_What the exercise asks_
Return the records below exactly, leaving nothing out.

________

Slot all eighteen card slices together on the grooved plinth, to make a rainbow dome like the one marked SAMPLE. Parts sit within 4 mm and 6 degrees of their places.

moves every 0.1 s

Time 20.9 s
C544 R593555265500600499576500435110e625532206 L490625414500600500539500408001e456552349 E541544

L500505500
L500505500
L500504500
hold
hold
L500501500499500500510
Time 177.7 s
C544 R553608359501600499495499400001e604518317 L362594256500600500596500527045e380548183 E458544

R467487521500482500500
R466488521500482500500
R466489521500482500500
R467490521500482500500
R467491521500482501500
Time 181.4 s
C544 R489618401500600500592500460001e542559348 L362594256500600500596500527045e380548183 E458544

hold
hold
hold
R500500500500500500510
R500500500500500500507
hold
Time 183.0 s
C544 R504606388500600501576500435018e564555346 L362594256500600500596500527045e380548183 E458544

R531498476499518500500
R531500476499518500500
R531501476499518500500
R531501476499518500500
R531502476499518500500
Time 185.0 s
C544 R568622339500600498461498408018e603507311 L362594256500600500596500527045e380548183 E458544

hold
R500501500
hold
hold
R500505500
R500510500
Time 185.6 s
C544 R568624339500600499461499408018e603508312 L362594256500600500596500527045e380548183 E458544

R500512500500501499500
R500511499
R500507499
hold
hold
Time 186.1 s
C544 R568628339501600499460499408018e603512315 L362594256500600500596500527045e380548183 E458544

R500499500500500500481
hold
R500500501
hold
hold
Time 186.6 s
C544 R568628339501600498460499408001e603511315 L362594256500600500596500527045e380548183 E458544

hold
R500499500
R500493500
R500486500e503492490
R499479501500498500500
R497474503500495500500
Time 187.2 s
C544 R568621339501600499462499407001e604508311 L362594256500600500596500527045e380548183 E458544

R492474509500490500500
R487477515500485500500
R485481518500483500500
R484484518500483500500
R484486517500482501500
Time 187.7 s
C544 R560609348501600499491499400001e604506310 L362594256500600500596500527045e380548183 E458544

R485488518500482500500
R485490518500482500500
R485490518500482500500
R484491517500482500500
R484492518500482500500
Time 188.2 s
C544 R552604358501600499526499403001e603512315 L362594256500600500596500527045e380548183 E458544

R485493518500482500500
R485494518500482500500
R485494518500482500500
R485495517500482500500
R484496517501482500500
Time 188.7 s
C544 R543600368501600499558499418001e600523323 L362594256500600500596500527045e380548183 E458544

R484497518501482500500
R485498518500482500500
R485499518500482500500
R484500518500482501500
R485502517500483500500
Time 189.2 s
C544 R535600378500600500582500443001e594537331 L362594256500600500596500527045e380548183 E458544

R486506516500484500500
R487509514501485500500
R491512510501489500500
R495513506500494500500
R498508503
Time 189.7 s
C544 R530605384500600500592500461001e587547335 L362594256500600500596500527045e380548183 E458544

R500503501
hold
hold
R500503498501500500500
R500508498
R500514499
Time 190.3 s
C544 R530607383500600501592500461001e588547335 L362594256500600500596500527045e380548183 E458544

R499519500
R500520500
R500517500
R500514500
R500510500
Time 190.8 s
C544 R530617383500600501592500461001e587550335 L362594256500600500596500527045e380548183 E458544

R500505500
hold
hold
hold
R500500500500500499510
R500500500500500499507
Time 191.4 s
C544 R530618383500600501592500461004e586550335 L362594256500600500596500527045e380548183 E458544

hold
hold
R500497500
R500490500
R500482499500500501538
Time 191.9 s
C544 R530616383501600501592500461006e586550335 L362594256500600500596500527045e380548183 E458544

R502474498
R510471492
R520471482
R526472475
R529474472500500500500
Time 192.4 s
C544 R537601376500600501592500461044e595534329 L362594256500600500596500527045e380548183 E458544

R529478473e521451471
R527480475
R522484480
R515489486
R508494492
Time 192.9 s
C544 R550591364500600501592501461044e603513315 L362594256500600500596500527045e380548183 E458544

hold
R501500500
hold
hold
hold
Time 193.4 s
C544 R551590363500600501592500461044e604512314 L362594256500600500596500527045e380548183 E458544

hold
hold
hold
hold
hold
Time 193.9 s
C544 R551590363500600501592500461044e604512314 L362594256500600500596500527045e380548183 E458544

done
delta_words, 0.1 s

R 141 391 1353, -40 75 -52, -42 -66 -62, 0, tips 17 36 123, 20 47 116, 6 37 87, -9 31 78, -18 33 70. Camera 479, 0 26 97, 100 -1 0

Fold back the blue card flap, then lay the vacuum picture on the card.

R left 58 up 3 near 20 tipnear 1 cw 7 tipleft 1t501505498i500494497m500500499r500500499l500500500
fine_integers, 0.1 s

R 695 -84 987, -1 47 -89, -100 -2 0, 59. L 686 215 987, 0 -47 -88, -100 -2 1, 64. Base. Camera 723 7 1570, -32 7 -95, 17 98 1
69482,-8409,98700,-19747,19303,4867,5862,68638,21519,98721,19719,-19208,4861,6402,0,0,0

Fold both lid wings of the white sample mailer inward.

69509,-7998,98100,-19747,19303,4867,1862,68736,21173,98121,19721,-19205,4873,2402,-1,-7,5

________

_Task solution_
Slot all eighteen card slices together on the grooved plinth, to make a rainbow dome like the one marked SAMPLE. Parts sit within 4 mm and 6 degrees of their places.

moves every 0.1 s

Time 20.9 s
C544 R593555265500600499576500435110e625532206 L490625414500600500539500408001e456552349 E541544

L500505500
L500505500
L500504500
hold
hold
L500501500499500500510
Time 177.7 s
C544 R553608359501600499495499400001e604518317 L362594256500600500596500527045e380548183 E458544

R467487521500482500500
R466488521500482500500
R466489521500482500500
R467490521500482500500
R467491521500482501500
Time 181.4 s
C544 R489618401500600500592500460001e542559348 L362594256500600500596500527045e380548183 E458544

hold
hold
hold
R500500500500500500510
R500500500500500500507
hold
Time 183.0 s
C544 R504606388500600501576500435018e564555346 L362594256500600500596500527045e380548183 E458544

R531498476499518500500
R531500476499518500500
R531501476499518500500
R531501476499518500500
R531502476499518500500
Time 185.0 s
C544 R568622339500600498461498408018e603507311 L362594256500600500596500527045e380548183 E458544

hold
R500501500
hold
hold
R500505500
R500510500
Time 185.6 s
C544 R568624339500600499461499408018e603508312 L362594256500600500596500527045e380548183 E458544

R500512500500501499500
R500511499
R500507499
hold
hold
Time 186.1 s
C544 R568628339501600499460499408018e603512315 L362594256500600500596500527045e380548183 E458544

R500499500500500500481
hold
R500500501
hold
hold
Time 186.6 s
C544 R568628339501600498460499408001e603511315 L362594256500600500596500527045e380548183 E458544

hold
R500499500
R500493500
R500486500e503492490
R499479501500498500500
R497474503500495500500
Time 187.2 s
C544 R568621339501600499462499407001e604508311 L362594256500600500596500527045e380548183 E458544

R492474509500490500500
R487477515500485500500
R485481518500483500500
R484484518500483500500
R484486517500482501500
Time 187.7 s
C544 R560609348501600499491499400001e604506310 L362594256500600500596500527045e380548183 E458544

R485488518500482500500
R485490518500482500500
R485490518500482500500
R484491517500482500500
R484492518500482500500
Time 188.2 s
C544 R552604358501600499526499403001e603512315 L362594256500600500596500527045e380548183 E458544

R485493518500482500500
R485494518500482500500
R485494518500482500500
R485495517500482500500
R484496517501482500500
Time 188.7 s
C544 R543600368501600499558499418001e600523323 L362594256500600500596500527045e380548183 E458544

R484497518501482500500
R485498518500482500500
R485499518500482500500
R484500518500482501500
R485502517500483500500
Time 189.2 s
C544 R535600378500600500582500443001e594537331 L362594256500600500596500527045e380548183 E458544

R486506516500484500500
R487509514501485500500
R491512510501489500500
R495513506500494500500
R498508503
Time 189.7 s
C544 R530605384500600500592500461001e587547335 L362594256500600500596500527045e380548183 E458544

R500503501
hold
hold
R500503498501500500500
R500508498
R500514499
Time 190.3 s
C544 R530607383500600501592500461001e588547335 L362594256500600500596500527045e380548183 E458544

R499519500
R500520500
R500517500
R500514500
R500510500
Time 190.8 s
C544 R530617383500600501592500461001e587550335 L362594256500600500596500527045e380548183 E458544

R500505500
hold
hold
hold
R500500500500500499510
R500500500500500499507
Time 191.4 s
C544 R530618383500600501592500461004e586550335 L362594256500600500596500527045e380548183 E458544

hold
hold
R500497500
R500490500
R500482499500500501538
Time 191.9 s
C544 R530616383501600501592500461006e586550335 L362594256500600500596500527045e380548183 E458544

R502474498
R510471492
R520471482
R526472475
R529474472500500500500
Time 192.4 s
C544 R537601376500600501592500461044e595534329 L362594256500600500596500527045e380548183 E458544

R529478473e521451471
R527480475
R522484480
R515489486
R508494492
Time 192.9 s
C544 R550591364500600501592501461044e603513315 L362594256500600500596500527045e380548183 E458544

hold
R501500500
hold
hold
hold
Time 193.4 s
C544 R551590363500600501592500461044e604512314 L362594256500600500596500527045e380548183 E458544

hold
hold
hold
hold
hold
Time 193.9 s
C544 R551590363500600501592500461044e604512314 L362594256500600500596500527045e380548183 E458544

done
delta_words, 0.1 s

R 141 391 1353, -40 75 -52, -42 -66 -62, 0, tips 17 36 123, 20 47 116, 6 37 87, -9 31 78, -18 33 70. Camera 479, 0 26 97, 100 -1 0

Fold back the blue card flap, then lay the vacuum picture on the card.

R left 58 up 3 near 20 tipnear 1 cw 7 tipleft 1t501505498i500494497m500500499r500500499l500500500
fine_integers, 0.1 s

R 695 -84 987, -1 47 -89, -100 -2 0, 59. L 686 215 987, 0 -47 -88, -100 -2 1, 64. Base. Camera 723 7 1570, -32 7 -95, 17 98 1
69482,-8409,98700,-19747,19303,4867,5862,68638,21519,98721,19719,-19208,4861,6402,0,0,0

Fold both lid wings of the white sample mailer inward.

69509,-7998,98100,-19747,19303,4867,1862,68736,21173,98121,19721,-19205,4873,2402,-1,-7,5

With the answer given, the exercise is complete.